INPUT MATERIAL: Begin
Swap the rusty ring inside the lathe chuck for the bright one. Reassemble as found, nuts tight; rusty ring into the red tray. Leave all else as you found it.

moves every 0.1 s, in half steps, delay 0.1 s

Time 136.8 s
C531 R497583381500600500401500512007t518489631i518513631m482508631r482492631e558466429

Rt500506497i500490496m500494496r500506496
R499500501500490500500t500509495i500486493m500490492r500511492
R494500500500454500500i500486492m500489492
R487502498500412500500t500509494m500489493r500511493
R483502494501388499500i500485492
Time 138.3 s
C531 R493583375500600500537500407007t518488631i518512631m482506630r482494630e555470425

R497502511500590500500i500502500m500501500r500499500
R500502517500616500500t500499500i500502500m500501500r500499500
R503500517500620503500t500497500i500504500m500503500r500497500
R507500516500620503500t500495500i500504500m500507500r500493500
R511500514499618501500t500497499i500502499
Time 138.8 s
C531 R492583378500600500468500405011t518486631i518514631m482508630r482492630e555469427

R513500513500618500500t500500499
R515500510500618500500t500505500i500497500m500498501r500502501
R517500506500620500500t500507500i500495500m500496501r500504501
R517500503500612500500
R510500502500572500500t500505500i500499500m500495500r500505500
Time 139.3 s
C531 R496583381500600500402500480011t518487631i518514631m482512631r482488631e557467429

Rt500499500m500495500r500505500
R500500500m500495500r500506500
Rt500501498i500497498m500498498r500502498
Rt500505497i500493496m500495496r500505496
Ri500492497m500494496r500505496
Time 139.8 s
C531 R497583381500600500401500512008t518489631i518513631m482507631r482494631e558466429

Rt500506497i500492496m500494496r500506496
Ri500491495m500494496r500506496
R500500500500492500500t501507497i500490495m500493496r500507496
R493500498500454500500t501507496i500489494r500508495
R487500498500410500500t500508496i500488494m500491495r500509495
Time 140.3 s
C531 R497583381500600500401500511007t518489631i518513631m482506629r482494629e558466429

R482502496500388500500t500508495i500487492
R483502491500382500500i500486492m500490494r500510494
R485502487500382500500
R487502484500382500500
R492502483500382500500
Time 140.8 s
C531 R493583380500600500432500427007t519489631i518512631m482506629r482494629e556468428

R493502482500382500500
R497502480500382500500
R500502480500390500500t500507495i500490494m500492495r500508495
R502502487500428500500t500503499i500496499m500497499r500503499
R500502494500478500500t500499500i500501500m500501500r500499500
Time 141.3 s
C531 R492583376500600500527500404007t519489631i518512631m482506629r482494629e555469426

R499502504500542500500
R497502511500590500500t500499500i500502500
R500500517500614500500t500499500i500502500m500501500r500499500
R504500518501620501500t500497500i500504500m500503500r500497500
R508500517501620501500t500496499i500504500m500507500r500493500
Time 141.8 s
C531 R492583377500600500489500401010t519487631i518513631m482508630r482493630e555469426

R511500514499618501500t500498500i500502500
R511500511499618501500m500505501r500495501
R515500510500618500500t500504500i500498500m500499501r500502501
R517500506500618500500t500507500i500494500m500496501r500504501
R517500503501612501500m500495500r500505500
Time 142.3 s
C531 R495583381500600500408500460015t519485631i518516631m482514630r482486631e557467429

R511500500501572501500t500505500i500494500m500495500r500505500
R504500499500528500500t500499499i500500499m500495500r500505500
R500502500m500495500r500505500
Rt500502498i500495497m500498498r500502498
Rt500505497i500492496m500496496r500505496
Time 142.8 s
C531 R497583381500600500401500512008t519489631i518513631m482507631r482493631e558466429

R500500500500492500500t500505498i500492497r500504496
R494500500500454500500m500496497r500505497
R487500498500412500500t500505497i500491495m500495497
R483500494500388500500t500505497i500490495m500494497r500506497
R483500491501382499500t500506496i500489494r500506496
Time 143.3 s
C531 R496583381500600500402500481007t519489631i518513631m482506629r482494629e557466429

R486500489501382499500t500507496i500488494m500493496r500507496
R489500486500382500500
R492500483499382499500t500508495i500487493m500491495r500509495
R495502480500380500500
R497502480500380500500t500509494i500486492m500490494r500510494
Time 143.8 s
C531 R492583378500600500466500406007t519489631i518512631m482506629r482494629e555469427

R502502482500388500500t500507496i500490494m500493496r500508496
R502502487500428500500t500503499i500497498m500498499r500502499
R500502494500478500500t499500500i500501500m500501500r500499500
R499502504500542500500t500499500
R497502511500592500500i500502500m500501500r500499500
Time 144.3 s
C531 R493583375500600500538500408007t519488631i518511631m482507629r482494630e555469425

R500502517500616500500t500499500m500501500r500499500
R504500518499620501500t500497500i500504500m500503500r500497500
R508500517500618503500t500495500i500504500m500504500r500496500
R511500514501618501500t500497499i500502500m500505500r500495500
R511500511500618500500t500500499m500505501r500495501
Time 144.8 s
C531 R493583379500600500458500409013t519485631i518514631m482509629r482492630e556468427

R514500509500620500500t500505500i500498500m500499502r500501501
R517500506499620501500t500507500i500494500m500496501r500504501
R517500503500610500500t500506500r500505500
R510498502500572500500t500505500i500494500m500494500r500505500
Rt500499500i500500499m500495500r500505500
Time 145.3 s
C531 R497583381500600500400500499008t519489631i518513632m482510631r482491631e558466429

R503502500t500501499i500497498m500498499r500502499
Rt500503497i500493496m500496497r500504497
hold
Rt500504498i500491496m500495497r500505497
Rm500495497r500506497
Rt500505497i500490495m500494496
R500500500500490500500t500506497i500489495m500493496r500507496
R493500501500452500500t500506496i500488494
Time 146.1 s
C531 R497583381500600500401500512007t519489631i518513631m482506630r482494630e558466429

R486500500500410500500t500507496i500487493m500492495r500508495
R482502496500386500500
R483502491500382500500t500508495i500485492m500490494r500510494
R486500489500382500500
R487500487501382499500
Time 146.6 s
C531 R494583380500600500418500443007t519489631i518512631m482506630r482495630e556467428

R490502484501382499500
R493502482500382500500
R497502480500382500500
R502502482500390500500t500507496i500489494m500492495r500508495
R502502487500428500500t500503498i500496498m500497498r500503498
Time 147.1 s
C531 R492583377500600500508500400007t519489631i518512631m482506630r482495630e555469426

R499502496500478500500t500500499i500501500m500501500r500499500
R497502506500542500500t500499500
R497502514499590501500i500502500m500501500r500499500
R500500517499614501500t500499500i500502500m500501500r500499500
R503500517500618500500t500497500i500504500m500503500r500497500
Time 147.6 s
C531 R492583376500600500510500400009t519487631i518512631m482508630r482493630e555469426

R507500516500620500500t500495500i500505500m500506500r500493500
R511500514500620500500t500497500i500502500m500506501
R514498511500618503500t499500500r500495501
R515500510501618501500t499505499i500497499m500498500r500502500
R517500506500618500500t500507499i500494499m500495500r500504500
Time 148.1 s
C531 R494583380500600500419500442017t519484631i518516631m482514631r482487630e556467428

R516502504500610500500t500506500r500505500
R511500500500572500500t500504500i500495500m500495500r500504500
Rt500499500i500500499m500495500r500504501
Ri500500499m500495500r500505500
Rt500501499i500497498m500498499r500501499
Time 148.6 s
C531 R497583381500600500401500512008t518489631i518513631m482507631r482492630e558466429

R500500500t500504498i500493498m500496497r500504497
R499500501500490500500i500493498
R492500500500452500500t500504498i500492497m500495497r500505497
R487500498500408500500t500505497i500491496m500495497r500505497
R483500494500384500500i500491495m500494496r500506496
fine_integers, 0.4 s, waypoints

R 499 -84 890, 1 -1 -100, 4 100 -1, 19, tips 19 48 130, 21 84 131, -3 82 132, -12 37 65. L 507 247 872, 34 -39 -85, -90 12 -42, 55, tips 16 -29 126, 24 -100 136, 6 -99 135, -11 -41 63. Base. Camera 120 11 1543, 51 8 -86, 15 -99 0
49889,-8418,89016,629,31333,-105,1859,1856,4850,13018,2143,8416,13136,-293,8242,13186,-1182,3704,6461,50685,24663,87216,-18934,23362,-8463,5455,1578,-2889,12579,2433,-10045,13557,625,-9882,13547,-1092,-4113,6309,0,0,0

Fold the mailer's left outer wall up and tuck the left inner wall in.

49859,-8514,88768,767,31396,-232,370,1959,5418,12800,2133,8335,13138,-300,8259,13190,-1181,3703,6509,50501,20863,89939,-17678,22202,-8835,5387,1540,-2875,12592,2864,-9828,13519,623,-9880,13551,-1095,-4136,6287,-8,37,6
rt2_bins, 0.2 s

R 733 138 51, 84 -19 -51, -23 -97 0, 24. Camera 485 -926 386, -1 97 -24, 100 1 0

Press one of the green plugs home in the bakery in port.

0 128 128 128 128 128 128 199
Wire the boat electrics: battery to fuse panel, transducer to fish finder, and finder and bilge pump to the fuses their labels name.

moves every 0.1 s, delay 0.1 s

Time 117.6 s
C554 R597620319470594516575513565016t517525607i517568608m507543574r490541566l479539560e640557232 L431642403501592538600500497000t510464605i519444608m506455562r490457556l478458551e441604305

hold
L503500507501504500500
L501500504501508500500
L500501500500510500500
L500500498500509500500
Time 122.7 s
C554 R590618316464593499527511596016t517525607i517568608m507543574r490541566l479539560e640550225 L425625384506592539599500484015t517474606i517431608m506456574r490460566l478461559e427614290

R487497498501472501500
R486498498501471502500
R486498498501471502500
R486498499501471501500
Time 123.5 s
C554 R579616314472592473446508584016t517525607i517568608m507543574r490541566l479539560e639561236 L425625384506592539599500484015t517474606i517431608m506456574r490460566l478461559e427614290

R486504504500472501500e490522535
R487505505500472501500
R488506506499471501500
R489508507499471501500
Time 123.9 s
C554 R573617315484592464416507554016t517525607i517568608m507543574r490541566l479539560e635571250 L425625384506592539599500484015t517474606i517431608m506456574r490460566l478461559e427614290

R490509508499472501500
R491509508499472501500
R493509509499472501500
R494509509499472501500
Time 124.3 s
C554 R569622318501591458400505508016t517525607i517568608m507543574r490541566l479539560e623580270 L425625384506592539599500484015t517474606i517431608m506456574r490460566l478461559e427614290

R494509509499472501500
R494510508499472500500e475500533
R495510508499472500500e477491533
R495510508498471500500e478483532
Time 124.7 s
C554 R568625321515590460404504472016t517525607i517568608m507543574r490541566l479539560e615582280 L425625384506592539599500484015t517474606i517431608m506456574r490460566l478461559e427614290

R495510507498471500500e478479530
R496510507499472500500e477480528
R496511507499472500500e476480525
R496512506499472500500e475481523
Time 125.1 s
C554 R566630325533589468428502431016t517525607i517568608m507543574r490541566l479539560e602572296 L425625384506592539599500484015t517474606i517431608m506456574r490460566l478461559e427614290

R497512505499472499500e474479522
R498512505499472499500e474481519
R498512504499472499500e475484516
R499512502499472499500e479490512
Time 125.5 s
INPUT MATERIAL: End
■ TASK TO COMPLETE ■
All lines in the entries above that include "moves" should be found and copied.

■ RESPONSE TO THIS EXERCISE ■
moves every 0.1 s, in half steps, delay 0.1 s
moves every 0.1 s, delay 0.1 s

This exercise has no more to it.